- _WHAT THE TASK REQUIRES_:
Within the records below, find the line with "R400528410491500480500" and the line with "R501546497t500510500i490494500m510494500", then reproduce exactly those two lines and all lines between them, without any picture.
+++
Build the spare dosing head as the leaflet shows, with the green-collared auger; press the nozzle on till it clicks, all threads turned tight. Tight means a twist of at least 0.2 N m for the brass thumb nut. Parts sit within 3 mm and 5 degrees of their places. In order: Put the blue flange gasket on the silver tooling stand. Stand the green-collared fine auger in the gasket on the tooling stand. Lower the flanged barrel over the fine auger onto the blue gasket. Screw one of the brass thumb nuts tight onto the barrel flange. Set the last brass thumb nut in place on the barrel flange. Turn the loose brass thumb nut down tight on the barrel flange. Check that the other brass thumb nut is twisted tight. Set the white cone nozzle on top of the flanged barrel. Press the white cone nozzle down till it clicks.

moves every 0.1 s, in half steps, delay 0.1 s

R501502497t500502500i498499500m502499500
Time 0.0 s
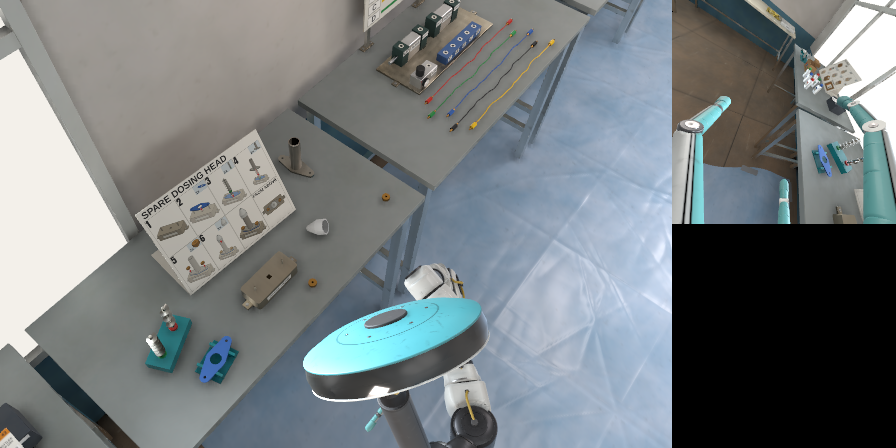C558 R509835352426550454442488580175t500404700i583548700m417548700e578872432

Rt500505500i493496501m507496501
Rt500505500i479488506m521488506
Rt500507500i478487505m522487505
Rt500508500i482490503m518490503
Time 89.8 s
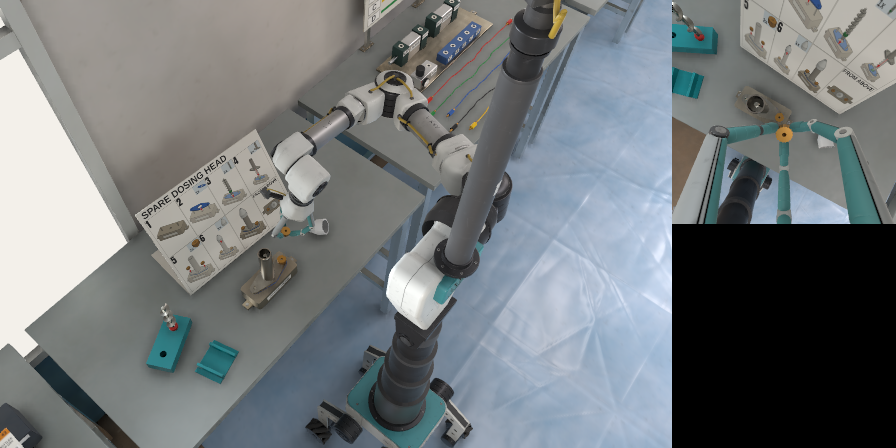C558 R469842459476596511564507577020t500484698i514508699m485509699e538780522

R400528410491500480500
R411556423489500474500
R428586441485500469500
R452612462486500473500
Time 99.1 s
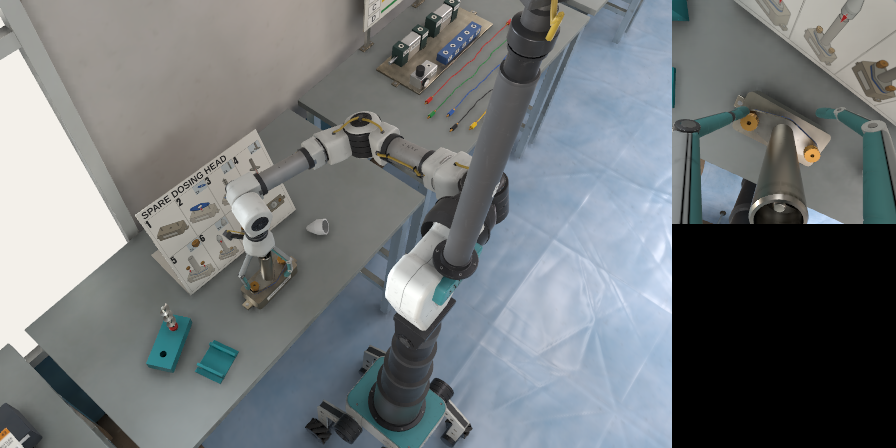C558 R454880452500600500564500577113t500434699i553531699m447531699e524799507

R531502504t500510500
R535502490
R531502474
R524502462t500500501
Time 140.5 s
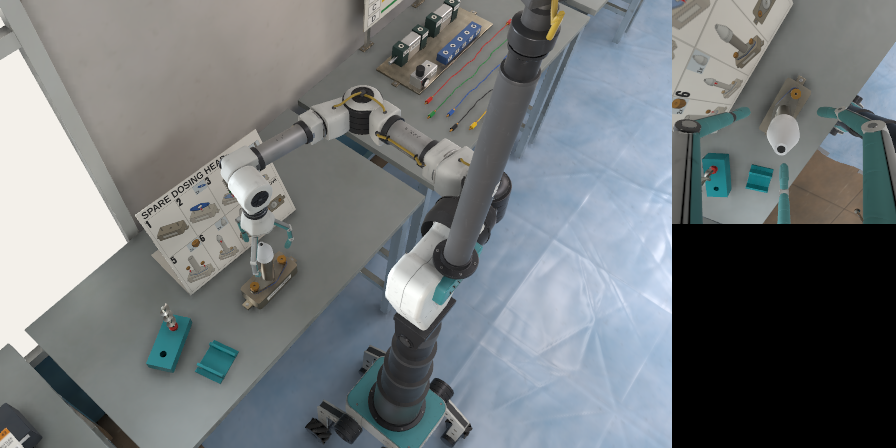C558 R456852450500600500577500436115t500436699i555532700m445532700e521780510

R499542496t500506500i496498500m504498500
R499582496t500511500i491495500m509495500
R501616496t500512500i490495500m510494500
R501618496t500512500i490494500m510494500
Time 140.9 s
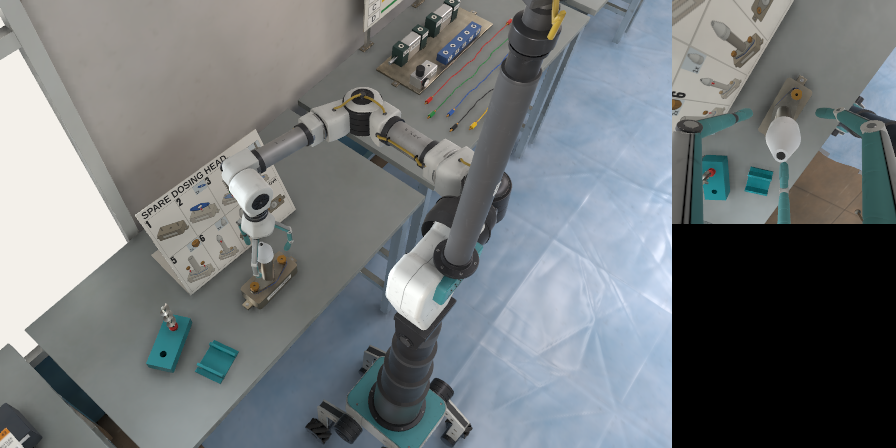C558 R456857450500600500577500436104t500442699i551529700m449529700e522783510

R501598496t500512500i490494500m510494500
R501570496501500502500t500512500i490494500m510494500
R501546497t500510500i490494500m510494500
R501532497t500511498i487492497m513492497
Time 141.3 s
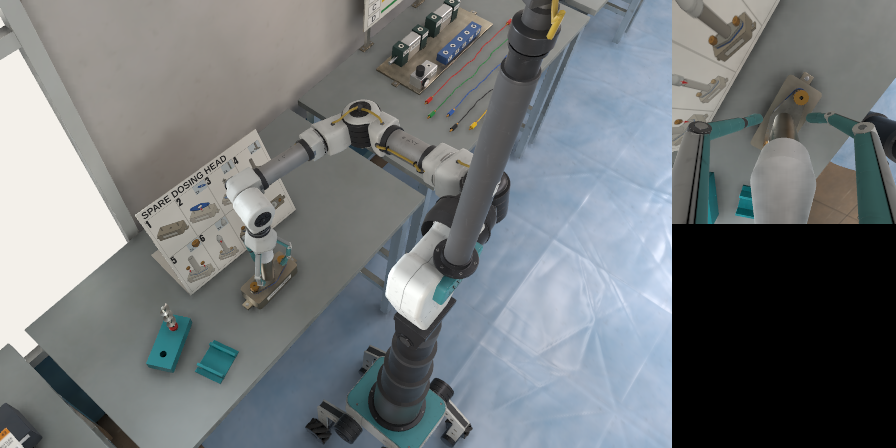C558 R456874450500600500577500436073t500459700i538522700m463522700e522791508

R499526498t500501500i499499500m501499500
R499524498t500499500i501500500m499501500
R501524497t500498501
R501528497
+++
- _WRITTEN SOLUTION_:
R400528410491500480500
R411556423489500474500
R428586441485500469500
R452612462486500473500
Time 99.1 s
C558 R454880452500600500564500577113t500434699i553531699m447531699e524799507

R531502504t500510500
R535502490
R531502474
R524502462t500500501
Time 140.5 s
C558 R456852450500600500577500436115t500436699i555532700m445532700e521780510

R499542496t500506500i496498500m504498500
R499582496t500511500i491495500m509495500
R501616496t500512500i490495500m510494500
R501618496t500512500i490494500m510494500
Time 140.9 s
C558 R456857450500600500577500436104t500442699i551529700m449529700e522783510

R501598496t500512500i490494500m510494500
R501570496501500502500t500512500i490494500m510494500
R501546497t500510500i490494500m510494500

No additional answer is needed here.